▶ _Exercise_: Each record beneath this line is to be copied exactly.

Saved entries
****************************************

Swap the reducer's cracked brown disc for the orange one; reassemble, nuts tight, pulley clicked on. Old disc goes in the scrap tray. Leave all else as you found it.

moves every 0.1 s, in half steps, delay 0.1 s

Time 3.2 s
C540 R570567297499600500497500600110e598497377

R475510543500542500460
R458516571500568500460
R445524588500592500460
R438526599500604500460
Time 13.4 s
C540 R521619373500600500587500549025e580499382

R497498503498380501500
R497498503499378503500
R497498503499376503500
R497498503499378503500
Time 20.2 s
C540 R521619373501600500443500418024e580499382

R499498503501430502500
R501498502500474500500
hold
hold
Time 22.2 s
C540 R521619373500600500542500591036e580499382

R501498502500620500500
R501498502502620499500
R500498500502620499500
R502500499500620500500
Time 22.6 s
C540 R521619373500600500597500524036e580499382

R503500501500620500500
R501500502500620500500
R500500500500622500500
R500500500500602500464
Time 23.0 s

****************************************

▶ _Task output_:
Swap the reducer's cracked brown disc for the orange one; reassemble, nuts tight, pulley clicked on. Old disc goes in the scrap tray. Leave all else as you found it.

moves every 0.1 s, in half steps, delay 0.1 s

Time 3.2 s
C540 R570567297499600500497500600110e598497377

R475510543500542500460
R458516571500568500460
R445524588500592500460
R438526599500604500460
Time 13.4 s
C540 R521619373500600500587500549025e580499382

R497498503498380501500
R497498503499378503500
R497498503499376503500
R497498503499378503500
Time 20.2 s
C540 R521619373501600500443500418024e580499382

R499498503501430502500
R501498502500474500500
hold
hold
Time 22.2 s
C540 R521619373500600500542500591036e580499382

R501498502500620500500
R501498502502620499500
R500498500502620499500
R502500499500620500500
Time 22.6 s
C540 R521619373500600500597500524036e580499382

R503500501500620500500
R501500502500620500500
R500500500500622500500
R500500500500602500464
Time 23.0 s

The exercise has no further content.